Regarding the circumstances surrounding their departures from Toshiba's board, I would point interested readers to the public comments made by Mr. Olcott to the FT on his resignation (June 27, 2021, subtitled: “Activist investors forced departure of popular board leader”) as well as to the public remarks made by Ms. Watahiki on her resignation (Reuters, June 28, 2022). Relevant quotes are attached below. Regarding Mr. Nagayama, I would welcome clarification of the writer’s statement that the "activist did not attempt to oust Mr. Nagayama." If the activist shareholders were in fact supportive of Mr. Nagayama’s continuation as leader of Toshiba, then I stand corrected. The public record (and the statements of both George Olcott and Ambassador John Roos) should probably be corrected as well. It seems obvious from reports at the time that the campaign to oust Mr. Nagayama was led by the activists. Indeed, it seems to be mathematically impossible for Mr. Nagayama to have been ousted without their votes and even more unlikely that a director like George would misunderstand their role. But perhaps there is more to the story.
From the FT
In exclusive remarks made to the Financial Times following his sudden resignation on Friday, George Olcott expressed strong misgivings about the vote to oust Osamu Nagayama — a man he described as one of the few Japanese business leaders able to oversee a turnround on the scale now required by Toshiba. “Removing him as chair only serves to prolong instability and uncertainty in addition to depriving the board of an outstanding leader. I cannot understand how this development represents a good outcome for the company or any of its stakeholders,” said Olcott, a former investment banker at SG Warburg who sits on the boards of several Japanese companies.
From Reuters
Watahiki, a former high court judge, had objected to appointing the candidates put forward by Elliott Management and Farallon Capital Management, saying the pair's presence on the board would skew it toward activist investors.
Sincerely,
Andrew
To quote from my own column dated September 2022, "The foreign hedge funds that took control of a damaged Toshiba in 2017 lacked industry expertise and a mindset to provide a positive vision for the transformation the company badly needed, or to restore a broken corporate culture. They installed foreign directors with accounting and investment banking backgrounds on the premise of maximizing Toshiba's sum-of-the-parts valuation if it were chopped up and the pieces auctioned off.

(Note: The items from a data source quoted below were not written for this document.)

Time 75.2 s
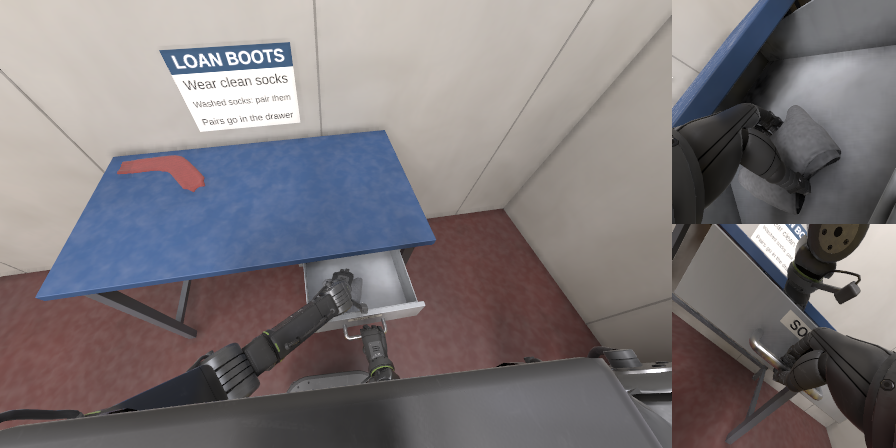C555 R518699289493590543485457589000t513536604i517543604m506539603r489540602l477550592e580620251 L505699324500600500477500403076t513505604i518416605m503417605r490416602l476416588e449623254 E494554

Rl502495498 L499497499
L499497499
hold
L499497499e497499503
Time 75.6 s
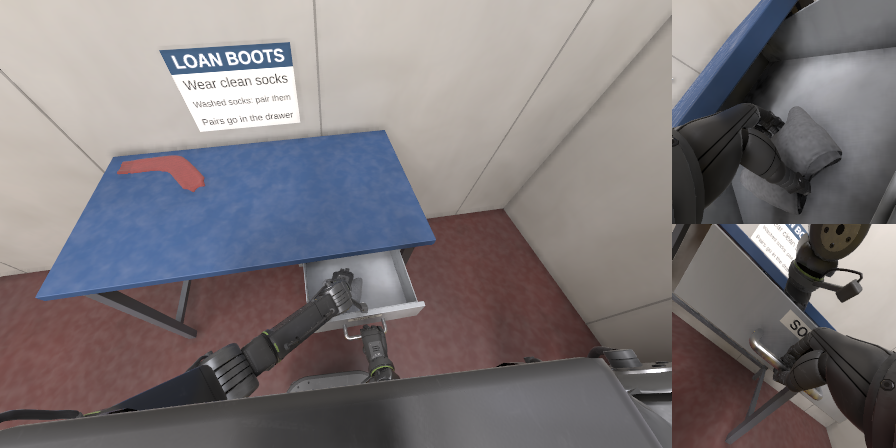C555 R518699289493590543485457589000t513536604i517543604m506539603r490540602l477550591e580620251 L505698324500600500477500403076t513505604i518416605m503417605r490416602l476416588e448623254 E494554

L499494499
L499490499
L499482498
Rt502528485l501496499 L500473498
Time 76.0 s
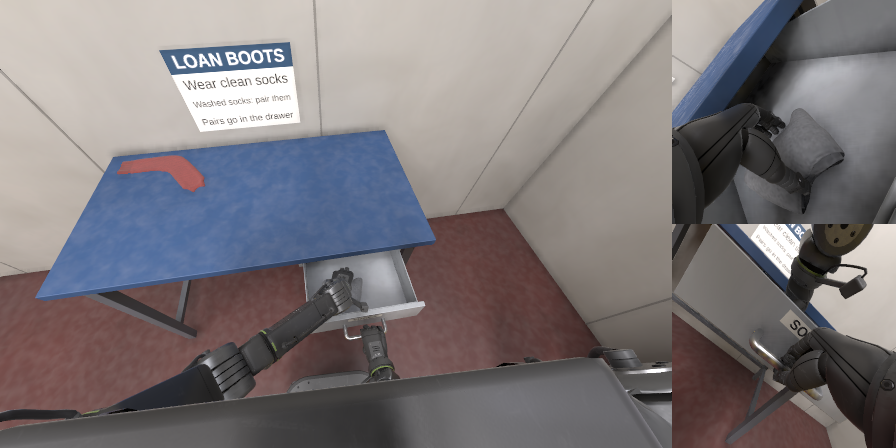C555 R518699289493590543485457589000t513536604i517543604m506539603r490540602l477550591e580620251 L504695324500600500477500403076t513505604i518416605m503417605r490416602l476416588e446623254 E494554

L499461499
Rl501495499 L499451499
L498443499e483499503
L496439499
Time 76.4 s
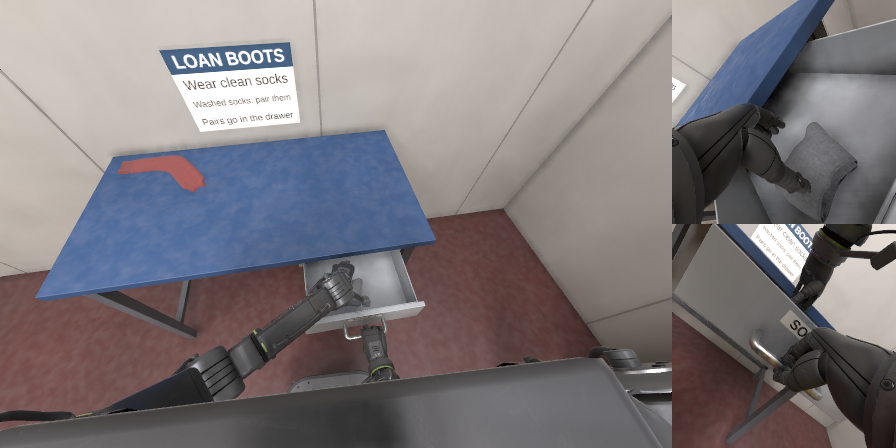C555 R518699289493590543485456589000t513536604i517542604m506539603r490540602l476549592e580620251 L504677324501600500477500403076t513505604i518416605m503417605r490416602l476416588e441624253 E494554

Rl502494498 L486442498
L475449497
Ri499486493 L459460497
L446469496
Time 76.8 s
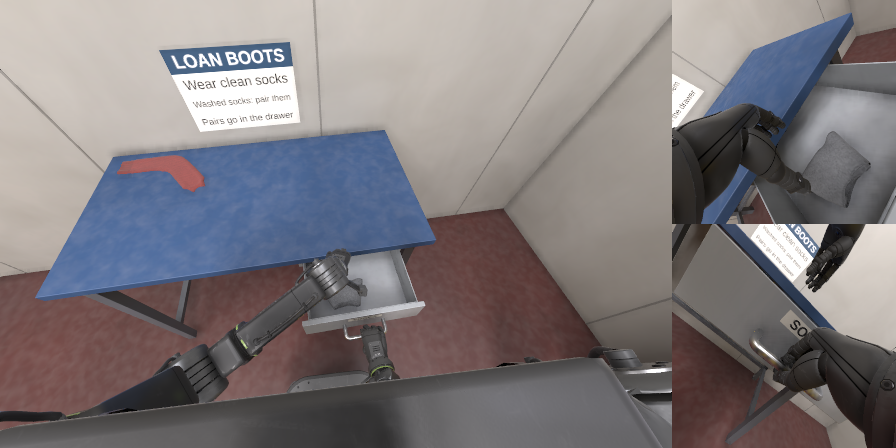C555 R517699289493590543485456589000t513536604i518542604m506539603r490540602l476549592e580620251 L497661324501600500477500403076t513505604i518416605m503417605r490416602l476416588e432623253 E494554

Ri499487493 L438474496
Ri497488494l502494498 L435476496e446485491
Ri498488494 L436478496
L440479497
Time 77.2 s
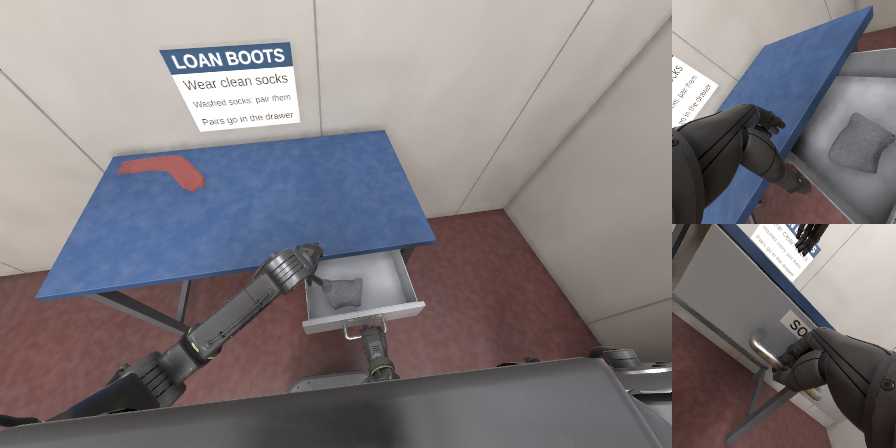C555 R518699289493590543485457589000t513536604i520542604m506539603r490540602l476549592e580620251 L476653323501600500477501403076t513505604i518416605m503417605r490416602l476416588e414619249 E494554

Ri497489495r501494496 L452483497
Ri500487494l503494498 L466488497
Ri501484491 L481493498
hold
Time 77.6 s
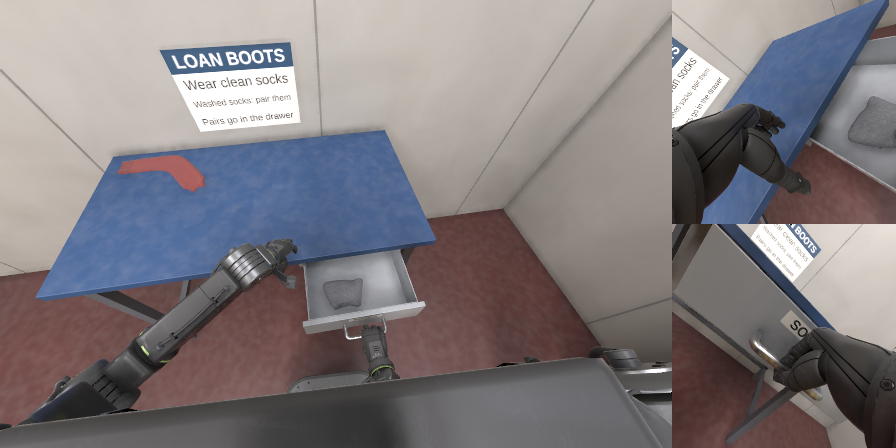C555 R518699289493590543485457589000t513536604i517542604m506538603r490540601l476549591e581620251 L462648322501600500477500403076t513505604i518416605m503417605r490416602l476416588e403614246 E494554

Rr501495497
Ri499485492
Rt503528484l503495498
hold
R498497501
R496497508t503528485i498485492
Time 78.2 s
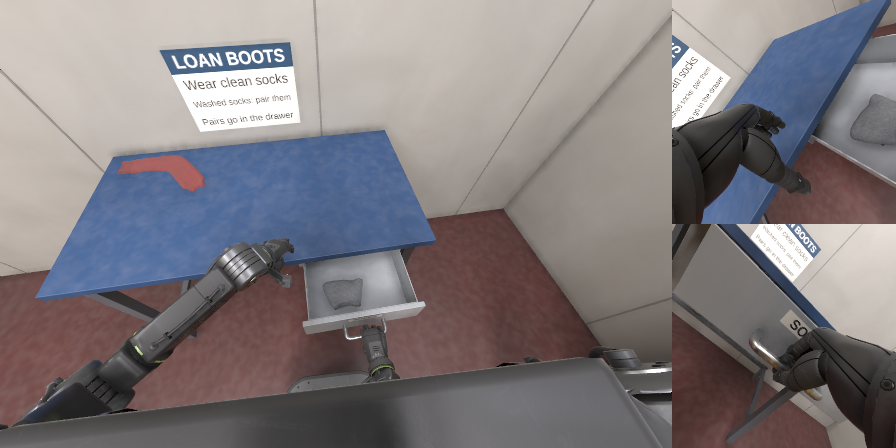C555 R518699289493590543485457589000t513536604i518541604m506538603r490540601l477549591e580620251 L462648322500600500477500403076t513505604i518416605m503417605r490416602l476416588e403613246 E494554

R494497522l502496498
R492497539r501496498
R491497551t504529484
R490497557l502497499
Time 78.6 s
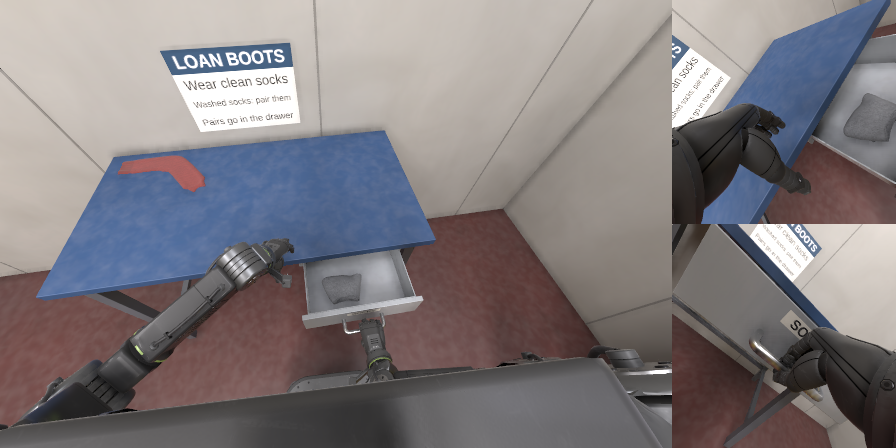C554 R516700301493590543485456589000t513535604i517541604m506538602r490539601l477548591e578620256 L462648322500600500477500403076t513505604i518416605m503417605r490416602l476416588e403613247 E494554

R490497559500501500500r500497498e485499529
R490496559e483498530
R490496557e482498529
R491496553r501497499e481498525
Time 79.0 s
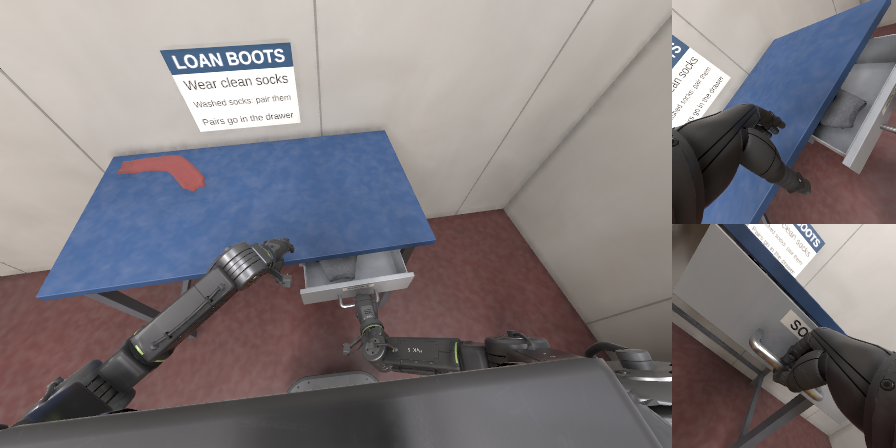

The last five years have been a tug of war over Toshiba's fate between the hedge funds, on the one hand, and the salarymen and their protectors at the Ministry of Economy, Trade and Industry (METI), on the other.
The foreign directors rejected an unconvincing plan for Toshiba's future cobbled together by the salarymen, leaving the company without a road map to the future. The hedge funds have now finally been granted their demand that Toshiba be sold off, but METI has carefully orchestrated the auction process to winnow out foreign private equity players and leave two syndicates led by obedient Japanese funds as the finalists."